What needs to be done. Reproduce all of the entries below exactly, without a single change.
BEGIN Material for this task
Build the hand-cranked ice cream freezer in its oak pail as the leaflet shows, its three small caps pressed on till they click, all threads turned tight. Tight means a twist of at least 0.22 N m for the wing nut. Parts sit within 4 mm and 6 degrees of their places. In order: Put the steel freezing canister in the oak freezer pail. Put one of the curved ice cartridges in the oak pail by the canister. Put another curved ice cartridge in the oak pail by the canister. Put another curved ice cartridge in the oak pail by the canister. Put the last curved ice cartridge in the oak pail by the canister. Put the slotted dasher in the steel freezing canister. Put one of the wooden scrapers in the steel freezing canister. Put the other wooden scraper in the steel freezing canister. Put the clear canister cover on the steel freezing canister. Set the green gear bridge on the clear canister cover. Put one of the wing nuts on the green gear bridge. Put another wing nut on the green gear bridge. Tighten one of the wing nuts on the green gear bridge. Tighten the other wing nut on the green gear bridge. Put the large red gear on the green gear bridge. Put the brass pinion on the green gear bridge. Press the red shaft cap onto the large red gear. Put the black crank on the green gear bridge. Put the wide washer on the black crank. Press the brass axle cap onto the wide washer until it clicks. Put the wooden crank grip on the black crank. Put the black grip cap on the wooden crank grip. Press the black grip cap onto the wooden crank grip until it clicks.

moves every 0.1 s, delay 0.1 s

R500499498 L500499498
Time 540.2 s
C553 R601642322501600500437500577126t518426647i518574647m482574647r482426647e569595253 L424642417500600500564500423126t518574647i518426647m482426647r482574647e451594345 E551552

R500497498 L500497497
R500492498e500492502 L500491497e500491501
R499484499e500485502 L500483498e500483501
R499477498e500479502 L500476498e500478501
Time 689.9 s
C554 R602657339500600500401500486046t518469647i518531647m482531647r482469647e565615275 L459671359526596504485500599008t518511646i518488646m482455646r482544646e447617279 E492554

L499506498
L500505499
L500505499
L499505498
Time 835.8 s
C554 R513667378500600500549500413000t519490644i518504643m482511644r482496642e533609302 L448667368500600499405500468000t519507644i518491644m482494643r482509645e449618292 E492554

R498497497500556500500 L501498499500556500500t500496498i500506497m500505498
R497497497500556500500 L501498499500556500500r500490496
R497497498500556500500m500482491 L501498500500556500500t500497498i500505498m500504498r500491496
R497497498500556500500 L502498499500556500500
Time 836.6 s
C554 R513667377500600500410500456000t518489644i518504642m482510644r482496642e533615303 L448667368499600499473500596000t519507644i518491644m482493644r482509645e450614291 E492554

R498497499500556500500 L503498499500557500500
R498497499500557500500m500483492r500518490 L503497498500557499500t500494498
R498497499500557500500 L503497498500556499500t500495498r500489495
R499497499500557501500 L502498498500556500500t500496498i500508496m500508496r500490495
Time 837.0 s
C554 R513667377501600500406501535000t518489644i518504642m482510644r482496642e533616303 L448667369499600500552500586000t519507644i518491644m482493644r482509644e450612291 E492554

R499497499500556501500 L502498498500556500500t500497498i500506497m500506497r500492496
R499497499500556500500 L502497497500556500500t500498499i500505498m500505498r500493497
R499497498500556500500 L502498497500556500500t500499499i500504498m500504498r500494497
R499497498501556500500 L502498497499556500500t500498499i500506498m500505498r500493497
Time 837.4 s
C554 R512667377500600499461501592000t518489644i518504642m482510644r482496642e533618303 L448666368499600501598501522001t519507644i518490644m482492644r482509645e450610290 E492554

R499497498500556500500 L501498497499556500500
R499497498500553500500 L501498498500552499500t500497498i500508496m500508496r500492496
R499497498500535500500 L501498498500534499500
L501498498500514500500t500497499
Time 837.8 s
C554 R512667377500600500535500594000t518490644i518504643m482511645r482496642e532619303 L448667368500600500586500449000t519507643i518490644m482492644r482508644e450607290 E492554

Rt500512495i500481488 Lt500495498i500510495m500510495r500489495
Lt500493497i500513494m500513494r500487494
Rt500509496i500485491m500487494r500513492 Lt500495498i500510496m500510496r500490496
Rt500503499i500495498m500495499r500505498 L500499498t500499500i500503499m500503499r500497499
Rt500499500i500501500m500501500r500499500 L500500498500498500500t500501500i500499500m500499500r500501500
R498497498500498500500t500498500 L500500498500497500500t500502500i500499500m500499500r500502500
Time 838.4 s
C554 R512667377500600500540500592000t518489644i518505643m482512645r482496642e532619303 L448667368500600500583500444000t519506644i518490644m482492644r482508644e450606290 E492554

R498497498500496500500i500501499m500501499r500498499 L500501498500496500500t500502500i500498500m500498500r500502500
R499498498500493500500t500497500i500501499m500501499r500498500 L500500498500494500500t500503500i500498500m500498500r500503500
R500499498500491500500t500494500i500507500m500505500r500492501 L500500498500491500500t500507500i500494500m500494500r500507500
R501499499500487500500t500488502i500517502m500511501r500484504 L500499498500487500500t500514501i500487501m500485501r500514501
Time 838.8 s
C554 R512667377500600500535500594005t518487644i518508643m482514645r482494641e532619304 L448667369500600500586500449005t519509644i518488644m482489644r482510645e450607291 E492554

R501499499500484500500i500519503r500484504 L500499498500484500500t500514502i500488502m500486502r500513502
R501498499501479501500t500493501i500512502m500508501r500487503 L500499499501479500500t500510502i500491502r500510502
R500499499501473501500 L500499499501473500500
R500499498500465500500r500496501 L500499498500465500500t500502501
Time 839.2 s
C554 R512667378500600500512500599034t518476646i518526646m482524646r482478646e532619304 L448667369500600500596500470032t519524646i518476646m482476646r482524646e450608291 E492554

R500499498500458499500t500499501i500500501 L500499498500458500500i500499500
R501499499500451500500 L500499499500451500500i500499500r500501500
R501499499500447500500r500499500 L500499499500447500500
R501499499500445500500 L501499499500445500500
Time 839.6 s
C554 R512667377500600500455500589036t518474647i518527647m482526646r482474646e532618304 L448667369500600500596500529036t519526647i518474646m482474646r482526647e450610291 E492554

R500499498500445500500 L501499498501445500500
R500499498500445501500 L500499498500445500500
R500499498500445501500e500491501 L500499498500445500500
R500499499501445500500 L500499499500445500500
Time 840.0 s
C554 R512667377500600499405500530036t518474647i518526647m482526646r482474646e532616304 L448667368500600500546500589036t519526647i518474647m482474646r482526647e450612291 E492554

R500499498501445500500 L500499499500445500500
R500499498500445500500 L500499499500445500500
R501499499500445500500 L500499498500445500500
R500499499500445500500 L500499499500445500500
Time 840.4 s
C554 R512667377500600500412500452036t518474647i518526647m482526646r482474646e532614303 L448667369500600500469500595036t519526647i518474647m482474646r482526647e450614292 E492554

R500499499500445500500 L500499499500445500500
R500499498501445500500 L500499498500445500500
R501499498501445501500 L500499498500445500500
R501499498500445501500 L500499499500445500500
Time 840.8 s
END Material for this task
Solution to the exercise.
Build the hand-cranked ice cream freezer in its oak pail as the leaflet shows, its three small caps pressed on till they click, all threads turned tight. Tight means a twist of at least 0.22 N m for the wing nut. Parts sit within 4 mm and 6 degrees of their places. In order: Put the steel freezing canister in the oak freezer pail. Put one of the curved ice cartridges in the oak pail by the canister. Put another curved ice cartridge in the oak pail by the canister. Put another curved ice cartridge in the oak pail by the canister. Put the last curved ice cartridge in the oak pail by the canister. Put the slotted dasher in the steel freezing canister. Put one of the wooden scrapers in the steel freezing canister. Put the other wooden scraper in the steel freezing canister. Put the clear canister cover on the steel freezing canister. Set the green gear bridge on the clear canister cover. Put one of the wing nuts on the green gear bridge. Put another wing nut on the green gear bridge. Tighten one of the wing nuts on the green gear bridge. Tighten the other wing nut on the green gear bridge. Put the large red gear on the green gear bridge. Put the brass pinion on the green gear bridge. Press the red shaft cap onto the large red gear. Put the black crank on the green gear bridge. Put the wide washer on the black crank. Press the brass axle cap onto the wide washer until it clicks. Put the wooden crank grip on the black crank. Put the black grip cap on the wooden crank grip. Press the black grip cap onto the wooden crank grip until it clicks.

moves every 0.1 s, delay 0.1 s

R500499498 L500499498
Time 540.2 s
C553 R601642322501600500437500577126t518426647i518574647m482574647r482426647e569595253 L424642417500600500564500423126t518574647i518426647m482426647r482574647e451594345 E551552

R500497498 L500497497
R500492498e500492502 L500491497e500491501
R499484499e500485502 L500483498e500483501
R499477498e500479502 L500476498e500478501
Time 689.9 s
C554 R602657339500600500401500486046t518469647i518531647m482531647r482469647e565615275 L459671359526596504485500599008t518511646i518488646m482455646r482544646e447617279 E492554

L499506498
L500505499
L500505499
L499505498
Time 835.8 s
C554 R513667378500600500549500413000t519490644i518504643m482511644r482496642e533609302 L448667368500600499405500468000t519507644i518491644m482494643r482509645e449618292 E492554

R498497497500556500500 L501498499500556500500t500496498i500506497m500505498
R497497497500556500500 L501498499500556500500r500490496
R497497498500556500500m500482491 L501498500500556500500t500497498i500505498m500504498r500491496
R497497498500556500500 L502498499500556500500
Time 836.6 s
C554 R513667377500600500410500456000t518489644i518504642m482510644r482496642e533615303 L448667368499600499473500596000t519507644i518491644m482493644r482509645e450614291 E492554

R498497499500556500500 L503498499500557500500
R498497499500557500500m500483492r500518490 L503497498500557499500t500494498
R498497499500557500500 L503497498500556499500t500495498r500489495
R499497499500557501500 L502498498500556500500t500496498i500508496m500508496r500490495
Time 837.0 s
C554 R513667377501600500406501535000t518489644i518504642m482510644r482496642e533616303 L448667369499600500552500586000t519507644i518491644m482493644r482509644e450612291 E492554

R499497499500556501500 L502498498500556500500t500497498i500506497m500506497r500492496
R499497499500556500500 L502497497500556500500t500498499i500505498m500505498r500493497
R499497498500556500500 L502498497500556500500t500499499i500504498m500504498r500494497
R499497498501556500500 L502498497499556500500t500498499i500506498m500505498r500493497
Time 837.4 s
C554 R512667377500600499461501592000t518489644i518504642m482510644r482496642e533618303 L448666368499600501598501522001t519507644i518490644m482492644r482509645e450610290 E492554

R499497498500556500500 L501498497499556500500
R499497498500553500500 L501498498500552499500t500497498i500508496m500508496r500492496
R499497498500535500500 L501498498500534499500
L501498498500514500500t500497499
Time 837.8 s
C554 R512667377500600500535500594000t518490644i518504643m482511645r482496642e532619303 L448667368500600500586500449000t519507643i518490644m482492644r482508644e450607290 E492554

Rt500512495i500481488 Lt500495498i500510495m500510495r500489495
Lt500493497i500513494m500513494r500487494
Rt500509496i500485491m500487494r500513492 Lt500495498i500510496m500510496r500490496
Rt500503499i500495498m500495499r500505498 L500499498t500499500i500503499m500503499r500497499
Rt500499500i500501500m500501500r500499500 L500500498500498500500t500501500i500499500m500499500r500501500
R498497498500498500500t500498500 L500500498500497500500t500502500i500499500m500499500r500502500
Time 838.4 s
C554 R512667377500600500540500592000t518489644i518505643m482512645r482496642e532619303 L448667368500600500583500444000t519506644i518490644m482492644r482508644e450606290 E492554

R498497498500496500500i500501499m500501499r500498499 L500501498500496500500t500502500i500498500m500498500r500502500
R499498498500493500500t500497500i500501499m500501499r500498500 L500500498500494500500t500503500i500498500m500498500r500503500
R500499498500491500500t500494500i500507500m500505500r500492501 L500500498500491500500t500507500i500494500m500494500r500507500
R501499499500487500500t500488502i500517502m500511501r500484504 L500499498500487500500t500514501i500487501m500485501r500514501
Time 838.8 s
C554 R512667377500600500535500594005t518487644i518508643m482514645r482494641e532619304 L448667369500600500586500449005t519509644i518488644m482489644r482510645e450607291 E492554

R501499499500484500500i500519503r500484504 L500499498500484500500t500514502i500488502m500486502r500513502
R501498499501479501500t500493501i500512502m500508501r500487503 L500499499501479500500t500510502i500491502r500510502
R500499499501473501500 L500499499501473500500
R500499498500465500500r500496501 L500499498500465500500t500502501
Time 839.2 s
C554 R512667378500600500512500599034t518476646i518526646m482524646r482478646e532619304 L448667369500600500596500470032t519524646i518476646m482476646r482524646e450608291 E492554

R500499498500458499500t500499501i500500501 L500499498500458500500i500499500
R501499499500451500500 L500499499500451500500i500499500r500501500
R501499499500447500500r500499500 L500499499500447500500
R501499499500445500500 L501499499500445500500
Time 839.6 s
C554 R512667377500600500455500589036t518474647i518527647m482526646r482474646e532618304 L448667369500600500596500529036t519526647i518474646m482474646r482526647e450610291 E492554

R500499498500445500500 L501499498501445500500
R500499498500445501500 L500499498500445500500
R500499498500445501500e500491501 L500499498500445500500
R500499499501445500500 L500499499500445500500
Time 840.0 s
C554 R512667377500600499405500530036t518474647i518526647m482526646r482474646e532616304 L448667368500600500546500589036t519526647i518474647m482474646r482526647e450612291 E492554

R500499498501445500500 L500499499500445500500
R500499498500445500500 L500499499500445500500
R501499499500445500500 L500499498500445500500
R500499499500445500500 L500499499500445500500
Time 840.4 s
C554 R512667377500600500412500452036t518474647i518526647m482526646r482474646e532614303 L448667369500600500469500595036t519526647i518474647m482474646r482526647e450614292 E492554

R500499499500445500500 L500499499500445500500
R500499498501445500500 L500499498500445500500
R501499498501445501500 L500499498500445500500
R501499498500445501500 L500499499500445500500
Time 840.8 s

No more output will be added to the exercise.